Should Justice Ruth Bader Ginsburg Retire?

March 17, 2014

Erwin Chemerinsky. Founding dean at the University of California, Irvine School of Law. Taught at Duke and USC. Wrote The Conservative Assault on the Constitution, which offers non-constitutional scholars lucid lessons about federal court actions over the past several years, and how they have further the Right Wing agenda. (Has also written many law books for law students.) Spoke at the Tucson Festival of Books in 2011 or 2012. (Losing track of years means nothing more than “losing track of years.”)

Yesterday, the Los Angeles Times published an op-ed by Dean Chemerinsky titled Much Depends on Ginsburg. In the piece, he argues strongly that Justice Ruth Bader Ginsburg needs to resign at the end of the Supreme Court’s current term in June. He makes the case for Justice Ginsburg resigning by focusing on the fact that with one more vote conservative justices will have the ability to undo bedrock law on issues that include abortion, environmental matters, healthcare, gay marriage, and the death penalty.

Dean Chemerinsky emphasizes his concern—and the concern of many others—that the Democrats may lose control of the Senate in November.
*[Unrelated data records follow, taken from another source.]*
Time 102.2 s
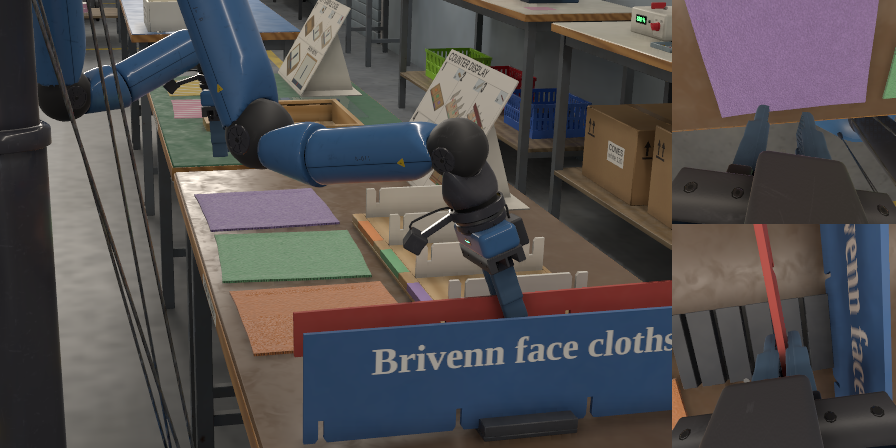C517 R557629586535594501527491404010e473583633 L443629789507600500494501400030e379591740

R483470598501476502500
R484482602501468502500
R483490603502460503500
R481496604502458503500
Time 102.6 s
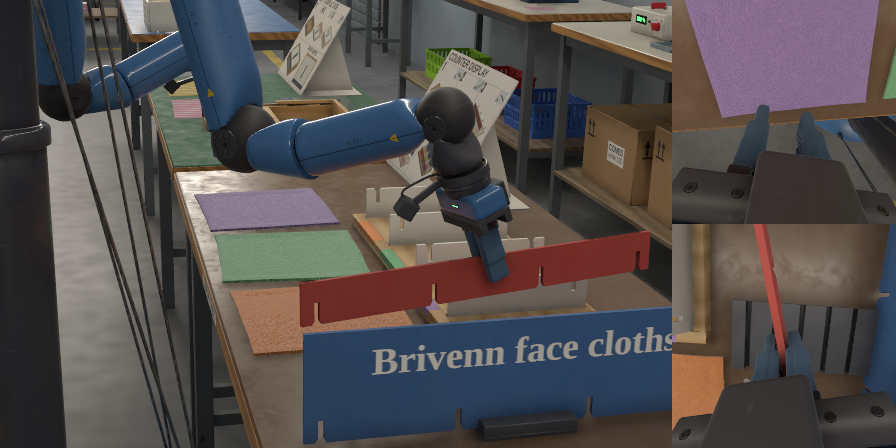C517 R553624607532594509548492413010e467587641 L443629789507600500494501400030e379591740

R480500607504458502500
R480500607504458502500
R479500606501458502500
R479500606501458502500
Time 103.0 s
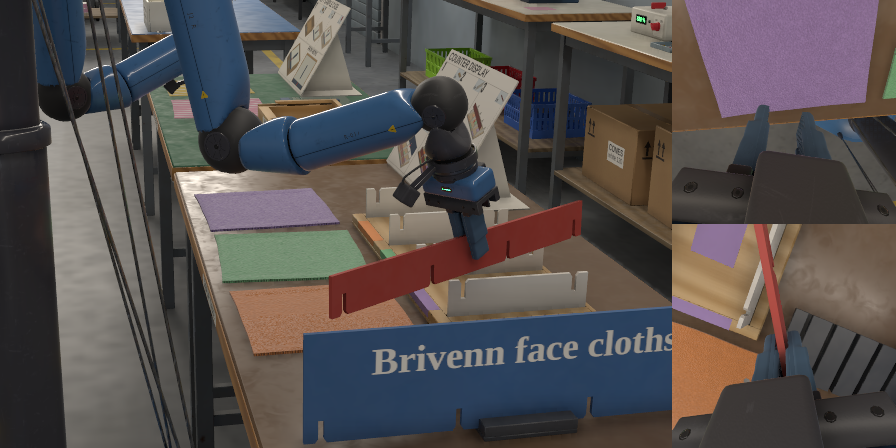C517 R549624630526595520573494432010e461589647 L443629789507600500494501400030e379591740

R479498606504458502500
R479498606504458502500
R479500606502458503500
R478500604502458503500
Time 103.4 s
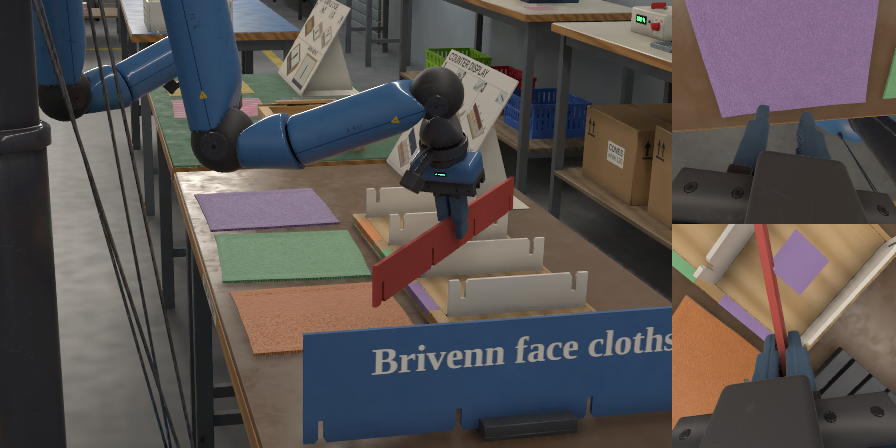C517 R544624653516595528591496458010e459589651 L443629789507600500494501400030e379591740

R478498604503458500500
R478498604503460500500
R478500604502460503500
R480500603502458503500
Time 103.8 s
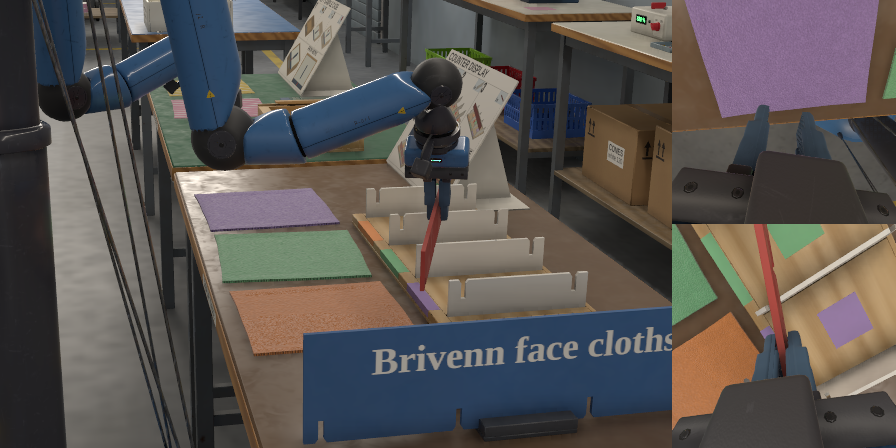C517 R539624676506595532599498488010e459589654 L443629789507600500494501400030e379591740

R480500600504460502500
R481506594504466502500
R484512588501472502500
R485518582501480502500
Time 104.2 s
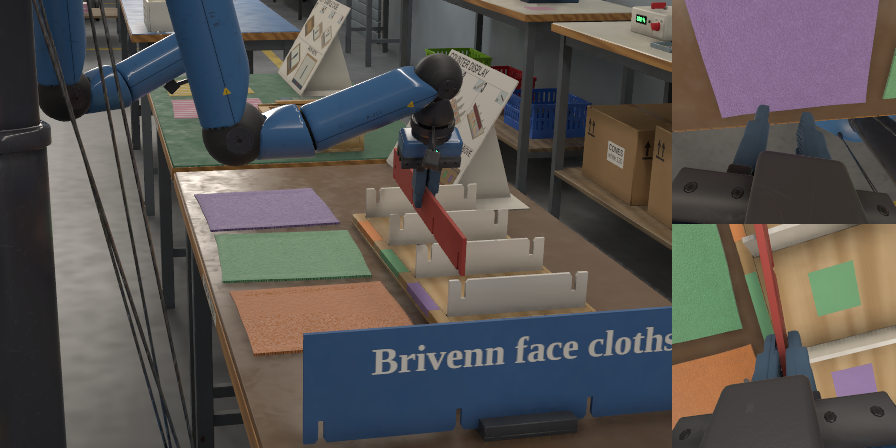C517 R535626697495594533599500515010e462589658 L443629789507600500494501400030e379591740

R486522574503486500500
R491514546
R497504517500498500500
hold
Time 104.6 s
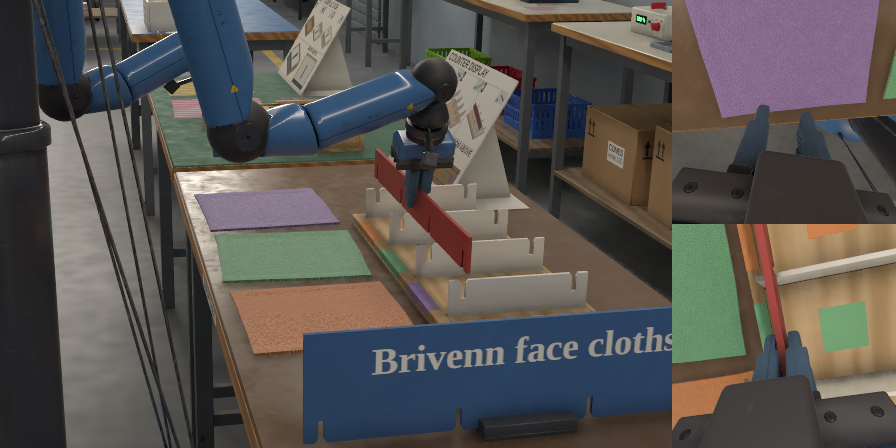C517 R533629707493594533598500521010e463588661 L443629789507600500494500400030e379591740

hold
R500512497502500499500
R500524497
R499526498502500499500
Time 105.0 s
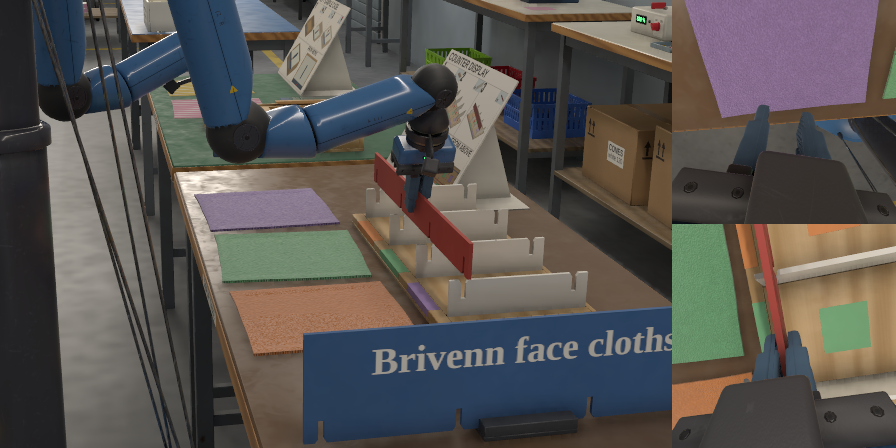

It’s not enough, he says, for Justice Ginsburg to leave before the end of President Obama’s term. She needs to go in June, so that President Obama can appoint a new justice whose views she likely shares, more or less, while he has a Senate he controls.

The Supreme Court has been ever more willing to reexamine recent precedents, including cases concerning abortion, campaign finance issues, voting rights, and the Second Amendment. (To be fair and balanced, the Court also reversed itself on sodomy laws, minors and the death penalty, etc.) To the extent by which established precedents are subject to change, however, a justice may be less willing to hang on for personal reasons, and more willing to place politics on the decision tree.

Three recent retirements provide some insights into Supreme Court retirements. Justice John Paul Stevens was appointed by President Gerald Ford to replace Justice William O. Douglas (a New Deal Democrat who moved way left over time), who retired as a result of something close to a coup d’état at the Court. His health was very poor and his behavior had become erratic. Still, there is great irony in the fact that President Ford appointed his replacement, as he, as Congressman Gerald Ford, had led the unsuccessful “impeach Justice Douglas” effort. (Justice Douglas may still be angry, almost 35 years after he died.) Even more ironic is the fact that when Justice Stevens retired he was considered the leader of the Court’s liberal wing. Alas, at age 90—having served for longer than every justice other than Justice Douglas and one other, and having retired before President Barack Obama had served for even two years—one cannot argue seriously that Justice Stevens left because of politics.

Justice David Souter was appointed by President George H.W. Bush, and certainly disappointed many Republicans. He retired before he turned 70, on President Obama’s watch, but was likely ready to leave Washington by dinnertime the day he arrived in 1990.

Justice Sandra Day O’Connor left the Court during George W. Bush’s second term. Both she and President Bush were Republicans, although she was a swing vote on many issues and was replaced by Justice Samuel Alito, a man with views to the right of hers. Further, her husband’s health was a significant driver for her decision to retire.

Going back to justices appointed by President Franklin Delano Roosevelt in the 1930s and 1940s, I did not find a justice whose retirement appeared to be driven purely or even mostly by the politics of the day, or the party of the president and the Senate majority. That said, I am happy to be corrected on this issue.

Justice Ginsburg remains on the Court despite having had pancreatic cancer that was diagnosed five years ago, despite the loss of her husband almost four years ago, and despite turning 81 this past Saturday. By all accounts she fulfills her duties well, with no limitations.

So, will she resign? Should she resign? Was it appropriate for Dean Chemerinsky to discuss this issue? Who knows, her call, and we live in different times!